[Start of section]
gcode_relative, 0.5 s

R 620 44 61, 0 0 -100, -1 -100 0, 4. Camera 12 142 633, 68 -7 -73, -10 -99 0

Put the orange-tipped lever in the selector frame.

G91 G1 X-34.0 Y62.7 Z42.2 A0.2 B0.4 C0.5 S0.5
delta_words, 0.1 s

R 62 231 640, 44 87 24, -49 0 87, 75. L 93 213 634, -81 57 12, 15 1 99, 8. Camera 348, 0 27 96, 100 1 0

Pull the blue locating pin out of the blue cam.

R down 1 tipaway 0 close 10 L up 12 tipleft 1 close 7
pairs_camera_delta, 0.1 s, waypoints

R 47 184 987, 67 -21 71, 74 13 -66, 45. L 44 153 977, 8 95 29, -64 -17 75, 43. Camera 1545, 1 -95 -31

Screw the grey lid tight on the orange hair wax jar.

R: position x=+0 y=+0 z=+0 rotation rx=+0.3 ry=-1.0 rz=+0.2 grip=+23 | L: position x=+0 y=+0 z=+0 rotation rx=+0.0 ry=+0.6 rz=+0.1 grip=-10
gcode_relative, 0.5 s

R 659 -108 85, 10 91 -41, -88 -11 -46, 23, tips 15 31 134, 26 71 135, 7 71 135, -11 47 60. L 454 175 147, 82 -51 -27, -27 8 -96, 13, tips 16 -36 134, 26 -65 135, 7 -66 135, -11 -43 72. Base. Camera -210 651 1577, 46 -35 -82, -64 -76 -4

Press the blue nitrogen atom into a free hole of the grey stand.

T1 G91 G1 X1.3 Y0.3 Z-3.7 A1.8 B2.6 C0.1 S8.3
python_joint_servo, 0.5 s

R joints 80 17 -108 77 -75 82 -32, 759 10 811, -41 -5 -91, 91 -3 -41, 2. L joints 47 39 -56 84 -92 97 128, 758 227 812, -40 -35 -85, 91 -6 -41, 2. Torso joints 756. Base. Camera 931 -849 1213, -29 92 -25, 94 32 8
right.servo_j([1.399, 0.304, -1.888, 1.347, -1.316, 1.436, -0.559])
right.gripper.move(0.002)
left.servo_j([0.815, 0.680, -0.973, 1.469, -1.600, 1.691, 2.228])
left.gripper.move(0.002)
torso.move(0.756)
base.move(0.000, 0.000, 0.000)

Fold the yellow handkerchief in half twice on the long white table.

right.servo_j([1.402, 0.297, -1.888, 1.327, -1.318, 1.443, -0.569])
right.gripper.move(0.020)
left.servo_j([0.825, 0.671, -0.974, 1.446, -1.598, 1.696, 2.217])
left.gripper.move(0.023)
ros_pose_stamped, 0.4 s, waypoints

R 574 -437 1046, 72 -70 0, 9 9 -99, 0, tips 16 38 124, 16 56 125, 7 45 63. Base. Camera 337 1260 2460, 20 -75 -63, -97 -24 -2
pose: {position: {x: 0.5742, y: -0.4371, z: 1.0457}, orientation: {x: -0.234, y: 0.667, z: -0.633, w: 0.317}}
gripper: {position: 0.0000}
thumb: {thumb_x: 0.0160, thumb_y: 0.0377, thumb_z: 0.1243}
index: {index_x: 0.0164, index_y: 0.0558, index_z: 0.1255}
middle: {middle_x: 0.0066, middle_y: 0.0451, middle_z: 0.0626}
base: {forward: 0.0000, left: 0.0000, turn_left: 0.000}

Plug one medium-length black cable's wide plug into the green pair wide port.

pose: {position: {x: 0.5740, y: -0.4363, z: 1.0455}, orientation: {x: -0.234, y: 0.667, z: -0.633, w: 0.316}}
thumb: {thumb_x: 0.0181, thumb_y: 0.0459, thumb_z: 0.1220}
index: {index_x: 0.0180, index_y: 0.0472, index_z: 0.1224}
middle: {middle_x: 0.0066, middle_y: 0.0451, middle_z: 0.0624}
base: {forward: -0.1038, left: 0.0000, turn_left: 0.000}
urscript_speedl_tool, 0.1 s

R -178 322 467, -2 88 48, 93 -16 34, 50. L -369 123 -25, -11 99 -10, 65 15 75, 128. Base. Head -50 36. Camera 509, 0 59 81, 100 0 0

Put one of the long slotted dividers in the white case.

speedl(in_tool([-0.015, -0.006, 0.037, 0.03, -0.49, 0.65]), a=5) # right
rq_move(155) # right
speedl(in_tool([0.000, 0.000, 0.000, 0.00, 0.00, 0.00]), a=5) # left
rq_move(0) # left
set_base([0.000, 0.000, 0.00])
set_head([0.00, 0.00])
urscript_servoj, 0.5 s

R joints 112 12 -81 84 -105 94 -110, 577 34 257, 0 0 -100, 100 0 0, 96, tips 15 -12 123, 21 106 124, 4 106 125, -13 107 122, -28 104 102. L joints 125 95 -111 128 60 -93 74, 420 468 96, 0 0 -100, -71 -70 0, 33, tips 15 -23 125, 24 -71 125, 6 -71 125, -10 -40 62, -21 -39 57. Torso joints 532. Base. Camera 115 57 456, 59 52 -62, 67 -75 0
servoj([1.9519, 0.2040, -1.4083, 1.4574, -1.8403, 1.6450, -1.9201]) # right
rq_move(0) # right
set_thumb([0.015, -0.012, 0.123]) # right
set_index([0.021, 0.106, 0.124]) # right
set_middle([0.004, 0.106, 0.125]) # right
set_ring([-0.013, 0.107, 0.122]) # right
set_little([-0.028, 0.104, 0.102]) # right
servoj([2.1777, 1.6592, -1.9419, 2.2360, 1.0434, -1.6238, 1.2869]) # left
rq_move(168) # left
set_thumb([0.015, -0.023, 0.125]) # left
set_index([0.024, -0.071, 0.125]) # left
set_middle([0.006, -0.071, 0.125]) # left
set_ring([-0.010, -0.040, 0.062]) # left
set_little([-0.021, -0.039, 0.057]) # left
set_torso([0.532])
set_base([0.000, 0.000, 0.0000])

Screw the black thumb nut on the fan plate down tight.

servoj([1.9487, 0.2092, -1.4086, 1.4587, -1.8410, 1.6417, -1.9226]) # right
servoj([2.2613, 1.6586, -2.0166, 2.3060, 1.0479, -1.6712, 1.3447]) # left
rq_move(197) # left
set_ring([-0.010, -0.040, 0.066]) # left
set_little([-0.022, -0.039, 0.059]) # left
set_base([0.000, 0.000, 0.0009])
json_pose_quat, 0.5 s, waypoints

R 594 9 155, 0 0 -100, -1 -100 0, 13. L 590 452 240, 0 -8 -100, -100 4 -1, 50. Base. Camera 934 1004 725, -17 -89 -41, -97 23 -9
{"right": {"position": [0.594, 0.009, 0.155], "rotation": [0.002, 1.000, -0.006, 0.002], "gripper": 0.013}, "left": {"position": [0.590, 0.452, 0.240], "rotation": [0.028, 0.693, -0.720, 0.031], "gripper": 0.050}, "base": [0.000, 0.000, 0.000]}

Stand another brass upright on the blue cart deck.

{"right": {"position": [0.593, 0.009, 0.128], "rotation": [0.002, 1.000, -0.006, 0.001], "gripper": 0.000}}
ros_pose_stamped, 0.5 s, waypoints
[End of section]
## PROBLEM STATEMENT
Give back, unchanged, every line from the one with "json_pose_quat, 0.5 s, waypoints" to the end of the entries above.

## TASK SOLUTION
json_pose_quat, 0.5 s, waypoints

R 594 9 155, 0 0 -100, -1 -100 0, 13. L 590 452 240, 0 -8 -100, -100 4 -1, 50. Base. Camera 934 1004 725, -17 -89 -41, -97 23 -9
{"right": {"position": [0.594, 0.009, 0.155], "rotation": [0.002, 1.000, -0.006, 0.002], "gripper": 0.013}, "left": {"position": [0.590, 0.452, 0.240], "rotation": [0.028, 0.693, -0.720, 0.031], "gripper": 0.050}, "base": [0.000, 0.000, 0.000]}

Stand another brass upright on the blue cart deck.

{"right": {"position": [0.593, 0.009, 0.128], "rotation": [0.002, 1.000, -0.006, 0.001], "gripper": 0.000}}
ros_pose_stamped, 0.5 s, waypoints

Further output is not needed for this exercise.